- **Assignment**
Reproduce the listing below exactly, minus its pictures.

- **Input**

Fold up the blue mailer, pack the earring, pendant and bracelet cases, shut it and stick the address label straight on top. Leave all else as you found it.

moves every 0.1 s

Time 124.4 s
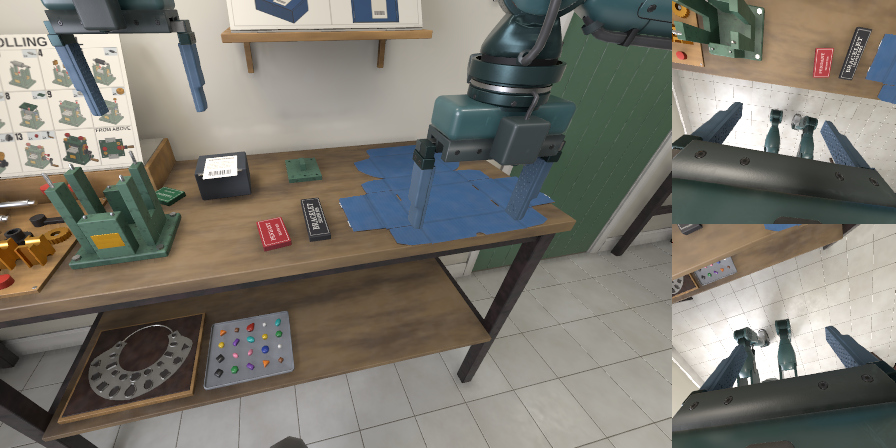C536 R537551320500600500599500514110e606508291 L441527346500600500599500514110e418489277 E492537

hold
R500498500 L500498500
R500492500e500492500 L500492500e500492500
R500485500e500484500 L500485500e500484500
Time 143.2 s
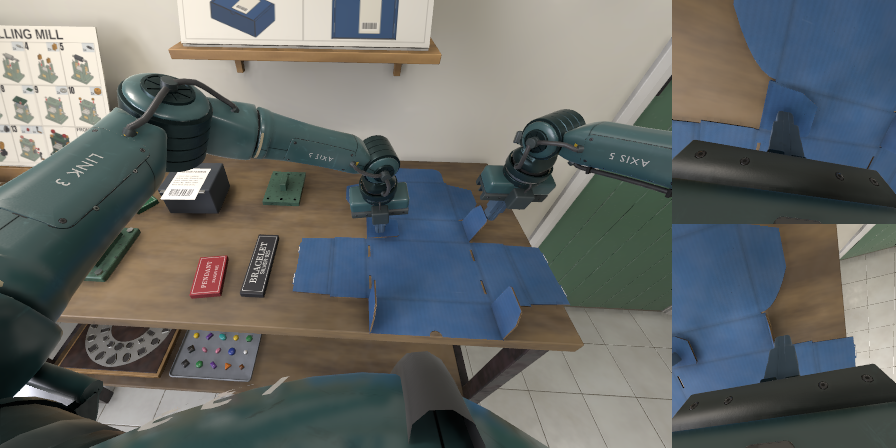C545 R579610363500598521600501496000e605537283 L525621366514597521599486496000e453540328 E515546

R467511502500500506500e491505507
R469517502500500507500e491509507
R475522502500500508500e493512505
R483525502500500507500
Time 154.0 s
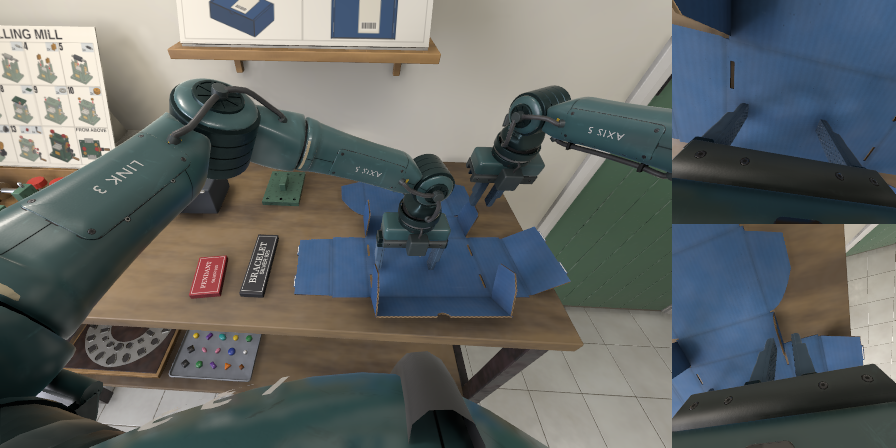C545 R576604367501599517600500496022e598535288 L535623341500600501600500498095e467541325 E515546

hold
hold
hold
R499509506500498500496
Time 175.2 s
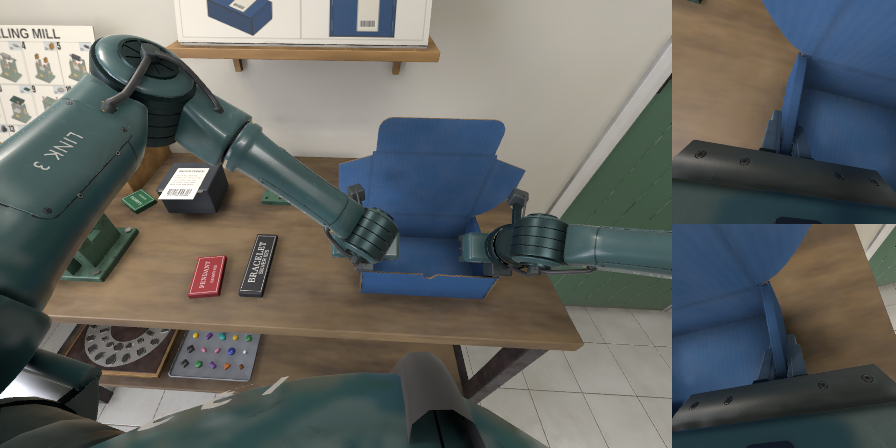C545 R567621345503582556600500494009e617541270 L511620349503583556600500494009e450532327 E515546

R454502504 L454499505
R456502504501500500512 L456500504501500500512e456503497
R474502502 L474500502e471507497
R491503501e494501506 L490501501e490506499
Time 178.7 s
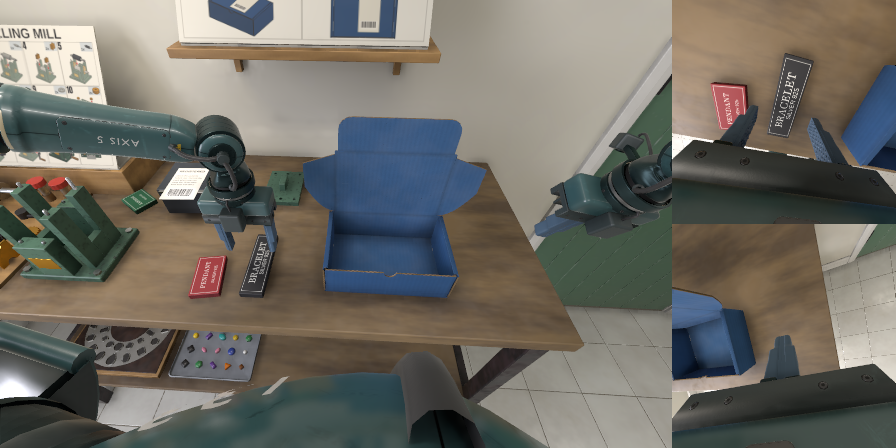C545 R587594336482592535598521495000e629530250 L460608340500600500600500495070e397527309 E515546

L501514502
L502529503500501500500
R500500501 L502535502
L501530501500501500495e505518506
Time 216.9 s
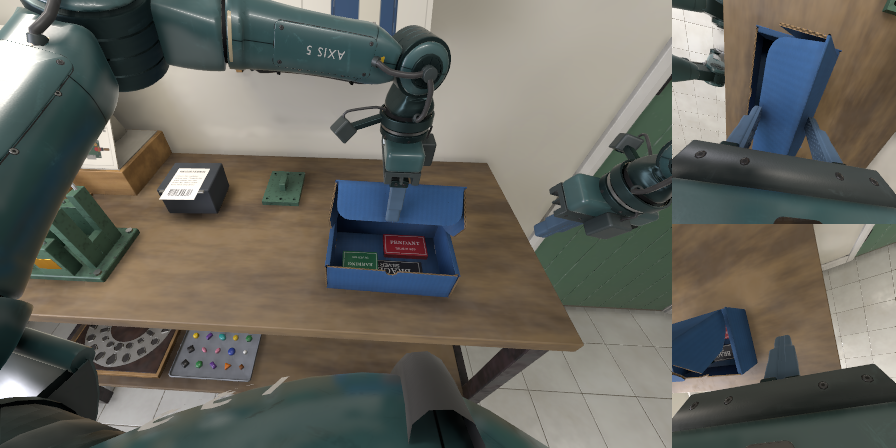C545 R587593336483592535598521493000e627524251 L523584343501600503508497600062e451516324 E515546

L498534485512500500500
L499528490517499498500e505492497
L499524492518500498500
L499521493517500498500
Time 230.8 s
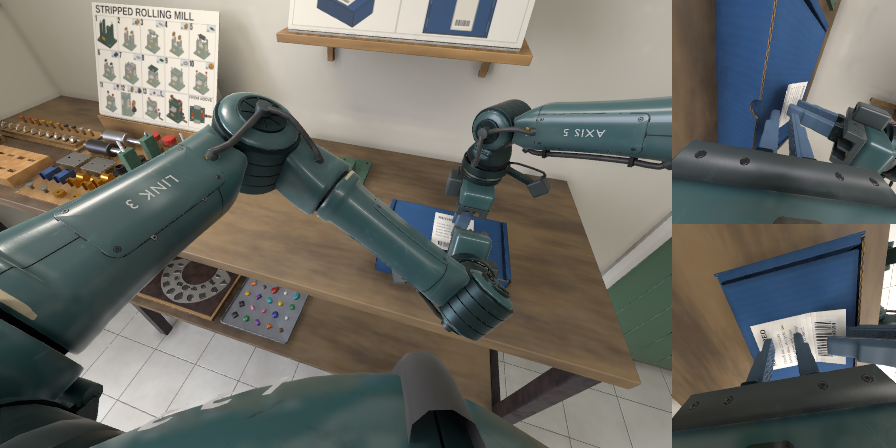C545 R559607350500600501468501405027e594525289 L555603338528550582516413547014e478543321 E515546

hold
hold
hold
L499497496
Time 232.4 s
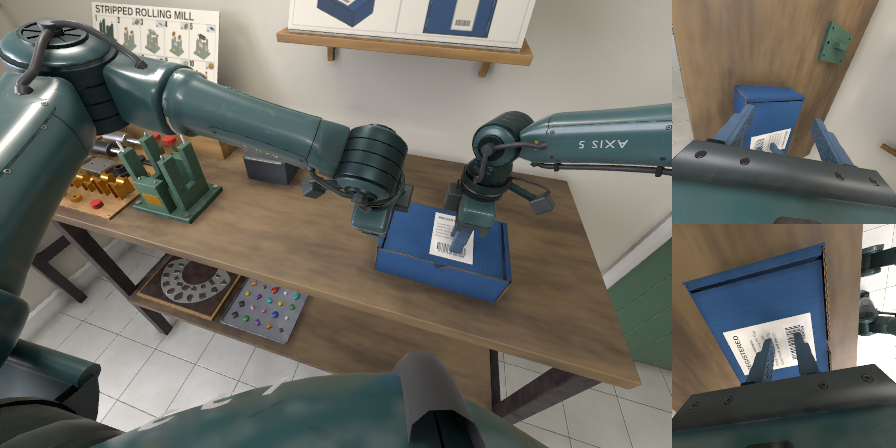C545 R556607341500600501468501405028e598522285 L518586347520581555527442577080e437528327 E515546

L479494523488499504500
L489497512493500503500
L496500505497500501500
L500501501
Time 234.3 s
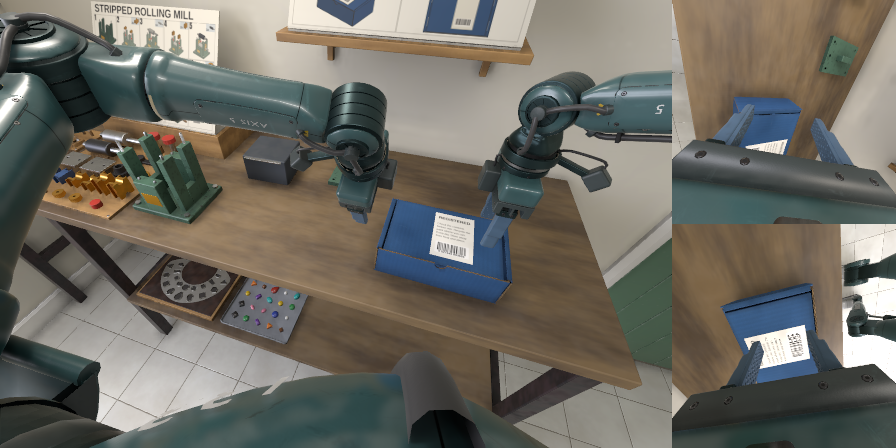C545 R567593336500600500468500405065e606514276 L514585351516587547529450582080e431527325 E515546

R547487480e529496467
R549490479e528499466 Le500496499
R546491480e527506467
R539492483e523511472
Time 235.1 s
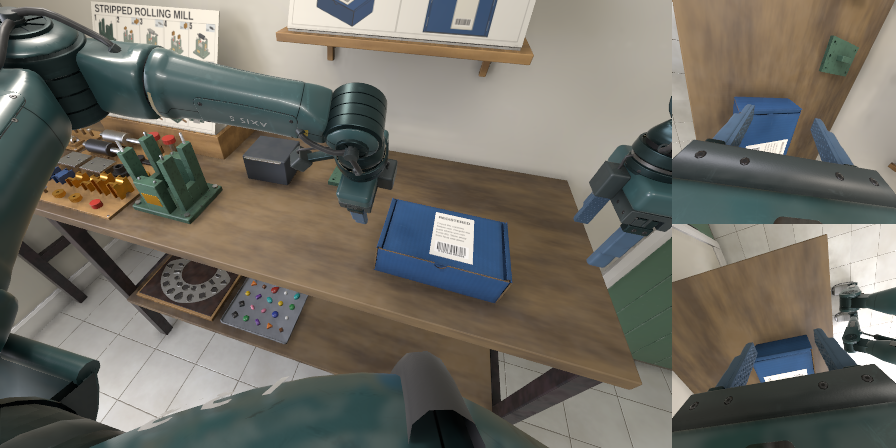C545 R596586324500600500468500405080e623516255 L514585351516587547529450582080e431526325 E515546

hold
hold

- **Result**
Fold up the blue mailer, pack the earring, pendant and bracelet cases, shut it and stick the address label straight on top. Leave all else as you found it.

moves every 0.1 s

Time 124.4 s
C536 R537551320500600500599500514110e606508291 L441527346500600500599500514110e418489277 E492537

hold
R500498500 L500498500
R500492500e500492500 L500492500e500492500
R500485500e500484500 L500485500e500484500
Time 143.2 s
C545 R579610363500598521600501496000e605537283 L525621366514597521599486496000e453540328 E515546

R467511502500500506500e491505507
R469517502500500507500e491509507
R475522502500500508500e493512505
R483525502500500507500
Time 154.0 s
C545 R576604367501599517600500496022e598535288 L535623341500600501600500498095e467541325 E515546

hold
hold
hold
R499509506500498500496
Time 175.2 s
C545 R567621345503582556600500494009e617541270 L511620349503583556600500494009e450532327 E515546

R454502504 L454499505
R456502504501500500512 L456500504501500500512e456503497
R474502502 L474500502e471507497
R491503501e494501506 L490501501e490506499
Time 178.7 s
C545 R587594336482592535598521495000e629530250 L460608340500600500600500495070e397527309 E515546

L501514502
L502529503500501500500
R500500501 L502535502
L501530501500501500495e505518506
Time 216.9 s
C545 R587593336483592535598521493000e627524251 L523584343501600503508497600062e451516324 E515546

L498534485512500500500
L499528490517499498500e505492497
L499524492518500498500
L499521493517500498500
Time 230.8 s
C545 R559607350500600501468501405027e594525289 L555603338528550582516413547014e478543321 E515546

hold
hold
hold
L499497496
Time 232.4 s
C545 R556607341500600501468501405028e598522285 L518586347520581555527442577080e437528327 E515546

L479494523488499504500
L489497512493500503500
L496500505497500501500
L500501501
Time 234.3 s
C545 R567593336500600500468500405065e606514276 L514585351516587547529450582080e431527325 E515546

R547487480e529496467
R549490479e528499466 Le500496499
R546491480e527506467
R539492483e523511472
Time 235.1 s
C545 R596586324500600500468500405080e623516255 L514585351516587547529450582080e431526325 E515546

hold
hold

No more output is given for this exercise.